De son côté, Valérie Arlanda s’est retrouvée dans le monde du rugby par hasard. « C’est un ami qui m’avait proposé de venir faire du fitness et d’essayer le rugby, et cela fait 10 mois que je suis dedans », avoue cette habitante de New Grove, qui se sent très à l’aise dans ce milieu, considéré comme l’apanage des hommes. Les trois interlocutrices balaient d’un revers de main, au risque de nous retrouver au sol, cette perception.
« You can do anything others do, you can do it even better. En tant que femmes qui évoluons dans un sport dit fait pour les hommes, il nous a fallu penser très grand et oser se lancer. Qui ne tente rien n’a rien et jusqu’ici on a tout à gagner, surtout de l’expérience », répond Adèle Catherine. Elles pensent toutes que ce sport a eu un impact positif sur leur vie.

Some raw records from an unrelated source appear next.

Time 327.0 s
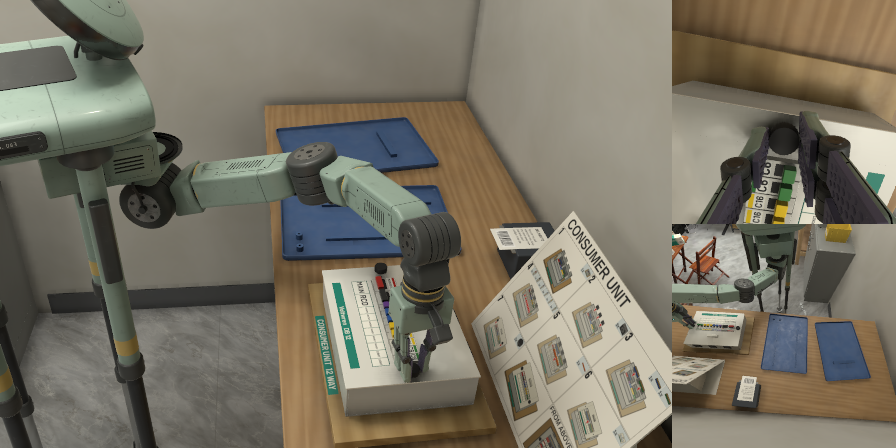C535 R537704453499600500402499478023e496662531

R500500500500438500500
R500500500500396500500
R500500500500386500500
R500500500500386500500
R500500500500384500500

« Le rugby m’apporte plus de confiance en moi, parce que je me rends compte que je suis capable de bien plus que ce que je pensais. J’apprends aussi à maîtriser mes émotions et à mieux vivre avec les autres », explique Floriane St-Louis, membre du Curepipe Starlight alors que Valérie Arlanda souligne que le rugby, lui, a apporté la discipline et une bonne hygiène de vie.
« Le rugby m’apprend le respect de mon prochain. Ce sport est perçu comme étant agressif et violent, certes, mais à aucun moment il n’encourage le manque de respect de l’adversaire. Le rugby veut aussi que l’on n’abandonne pas son équipe en difficulté : chacune est indispensable à son poste tout comme dans la vie, on a tous un rôle à jouer et lorsqu’on se fait plaquer, tant que l’arbitre ne siffle pas, le jeu doit continuer. En tant que femme, je dois dire que je me fait respecter, ça attire l’intérêt et la curiosité des gens », dit Adèle Catherine, qui aime bien Dan Carter chez les All Blacks.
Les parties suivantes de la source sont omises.